鋼鉄の夢 穏やかな夢現
お酒は貴重品
「クロードさん、お酒をください」
いつも通りの、なんでもない日。昼飯の後、エーヴィヒに突然酒をねだられた。何を言っているんだこの幼女は、と思うがわけがわからないのはいつものことだった。
「金かパーツと引き換えだな」
パラパラと本をめくって暇をつぶす。
「ケチですね」
「タダほど高いものはないと言う。有料なのはまだ優しいだろう。ほら、ご主人様に尻尾振って小遣いもらってこい」
そして一人の時間を作ってゆっくりする。こいつが居ては一人遊びもできやしない。隙あらばシャワールームにまで突入しようとしてくるのだし、一瞬たりとも気を抜けない生活を強いられているのだ。
「代金は体で」
「食肉としてアンジーに売れば、酒代には充分だろうな」
問題はそれをする気になれないことか。解体には手間がかかるし、血で汚れるからガレージを洗わなきゃならない。
実に面倒だ。自殺して、次のエーヴィヒが来て、自分で自分を解体して後片付けまでしてくれるなら構わんが。いくら頭がいかれてても、そんな猟奇的で狂気的な所業はしたくないだろう。
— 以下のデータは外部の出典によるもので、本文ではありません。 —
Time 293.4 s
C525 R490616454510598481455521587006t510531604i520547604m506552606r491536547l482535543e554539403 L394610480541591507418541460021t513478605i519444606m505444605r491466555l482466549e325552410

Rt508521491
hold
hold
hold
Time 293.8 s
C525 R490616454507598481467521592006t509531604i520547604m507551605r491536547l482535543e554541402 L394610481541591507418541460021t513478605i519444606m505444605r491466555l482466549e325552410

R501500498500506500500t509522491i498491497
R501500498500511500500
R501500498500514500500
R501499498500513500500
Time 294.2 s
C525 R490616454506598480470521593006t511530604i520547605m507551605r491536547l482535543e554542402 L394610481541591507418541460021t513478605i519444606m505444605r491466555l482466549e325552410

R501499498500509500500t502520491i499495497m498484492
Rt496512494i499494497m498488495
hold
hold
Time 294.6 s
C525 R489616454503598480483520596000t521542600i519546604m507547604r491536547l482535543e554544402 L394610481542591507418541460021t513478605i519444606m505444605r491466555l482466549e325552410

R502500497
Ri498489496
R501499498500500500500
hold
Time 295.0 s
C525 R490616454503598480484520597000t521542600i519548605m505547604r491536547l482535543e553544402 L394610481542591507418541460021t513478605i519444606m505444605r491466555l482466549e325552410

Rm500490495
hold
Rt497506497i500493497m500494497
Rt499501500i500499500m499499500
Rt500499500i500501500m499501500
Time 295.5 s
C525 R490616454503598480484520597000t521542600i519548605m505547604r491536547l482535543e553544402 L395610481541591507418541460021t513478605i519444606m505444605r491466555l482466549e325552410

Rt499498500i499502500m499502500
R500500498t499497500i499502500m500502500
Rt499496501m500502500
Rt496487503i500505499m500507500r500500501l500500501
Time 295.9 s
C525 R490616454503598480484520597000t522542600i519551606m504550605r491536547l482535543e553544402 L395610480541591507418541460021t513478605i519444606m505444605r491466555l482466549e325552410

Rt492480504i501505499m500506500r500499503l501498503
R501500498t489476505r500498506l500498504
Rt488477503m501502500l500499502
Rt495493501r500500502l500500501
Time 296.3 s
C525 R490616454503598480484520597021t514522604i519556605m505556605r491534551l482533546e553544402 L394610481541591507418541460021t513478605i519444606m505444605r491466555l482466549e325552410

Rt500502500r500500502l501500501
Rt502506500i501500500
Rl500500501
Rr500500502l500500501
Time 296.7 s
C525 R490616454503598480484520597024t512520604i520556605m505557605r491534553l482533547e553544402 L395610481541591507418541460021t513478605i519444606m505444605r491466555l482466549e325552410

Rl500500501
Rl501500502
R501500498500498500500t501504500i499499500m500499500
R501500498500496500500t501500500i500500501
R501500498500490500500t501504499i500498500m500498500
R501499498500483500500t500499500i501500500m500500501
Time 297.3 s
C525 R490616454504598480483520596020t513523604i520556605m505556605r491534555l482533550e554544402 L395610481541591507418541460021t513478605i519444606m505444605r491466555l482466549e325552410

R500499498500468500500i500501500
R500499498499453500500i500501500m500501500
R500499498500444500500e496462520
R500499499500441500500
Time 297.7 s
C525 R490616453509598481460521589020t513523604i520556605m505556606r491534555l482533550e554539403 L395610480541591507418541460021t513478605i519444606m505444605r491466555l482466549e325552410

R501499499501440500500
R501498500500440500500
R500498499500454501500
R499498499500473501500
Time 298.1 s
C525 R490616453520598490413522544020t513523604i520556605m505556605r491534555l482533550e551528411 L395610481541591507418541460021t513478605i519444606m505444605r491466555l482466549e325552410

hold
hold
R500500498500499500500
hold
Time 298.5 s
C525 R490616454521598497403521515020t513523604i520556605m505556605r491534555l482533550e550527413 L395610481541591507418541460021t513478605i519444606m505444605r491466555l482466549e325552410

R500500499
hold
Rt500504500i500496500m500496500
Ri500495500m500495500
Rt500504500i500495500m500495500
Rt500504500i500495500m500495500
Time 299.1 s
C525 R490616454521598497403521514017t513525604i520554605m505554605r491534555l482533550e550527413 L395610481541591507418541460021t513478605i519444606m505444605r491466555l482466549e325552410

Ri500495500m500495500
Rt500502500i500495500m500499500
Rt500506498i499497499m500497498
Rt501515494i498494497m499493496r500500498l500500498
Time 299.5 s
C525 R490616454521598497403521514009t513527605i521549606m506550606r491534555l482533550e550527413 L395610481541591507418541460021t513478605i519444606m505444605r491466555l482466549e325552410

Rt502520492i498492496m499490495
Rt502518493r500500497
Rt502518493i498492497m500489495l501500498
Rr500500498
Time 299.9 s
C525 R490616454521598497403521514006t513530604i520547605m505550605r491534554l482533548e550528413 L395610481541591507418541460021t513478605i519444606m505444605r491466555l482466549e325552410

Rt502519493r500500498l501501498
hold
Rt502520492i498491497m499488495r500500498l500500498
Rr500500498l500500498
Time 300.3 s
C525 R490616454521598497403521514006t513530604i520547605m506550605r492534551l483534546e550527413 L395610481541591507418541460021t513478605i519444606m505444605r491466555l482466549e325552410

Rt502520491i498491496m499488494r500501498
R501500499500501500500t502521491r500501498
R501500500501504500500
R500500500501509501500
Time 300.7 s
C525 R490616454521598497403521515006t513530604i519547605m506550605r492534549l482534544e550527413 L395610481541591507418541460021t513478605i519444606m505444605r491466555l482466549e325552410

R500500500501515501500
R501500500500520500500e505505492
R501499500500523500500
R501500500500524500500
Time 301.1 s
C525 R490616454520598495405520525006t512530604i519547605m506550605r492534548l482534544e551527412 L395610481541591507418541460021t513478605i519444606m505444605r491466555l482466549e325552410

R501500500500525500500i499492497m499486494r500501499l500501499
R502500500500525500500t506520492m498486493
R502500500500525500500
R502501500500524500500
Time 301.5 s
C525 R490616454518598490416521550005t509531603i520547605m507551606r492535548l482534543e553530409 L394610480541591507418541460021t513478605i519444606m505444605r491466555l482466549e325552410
「飲みたいのはここに居る私です。他の私が飲んでも意味がありません」
「じゃあスペアを一つ売ればいいだろ」
「嫌ですよ、自分の体を売るなんて」
呆れるほどワガママな主張だ。金は払わないけど酒を飲ませろなんて、通るわけがない。
「それに、体でというのはそちらの意味ではありません」
「鉄板を可愛がっても面白くないだろ。あと5年経ってから出直してこい」
「……無理なことを言わないでください。この体はケースの外では1年と持たないんですよ」
今知らされた衝撃の事実。正直どうでもいい。
「じゃあケースの中で5年待ってろ」
「その頃にはあなたが死んでそうですが」
「それもそうか……じゃあそろそろ話を戻すか。パーツか金か、どっちを出す」
「……パーツで。これはご主人様に怒られますね」
「怒られとけ」
怒られてここに来るのが嫌になってくれれば最高だ。怒られるのが嫌で戻りたくない、となる可能性もあるが、そっちは最悪だな。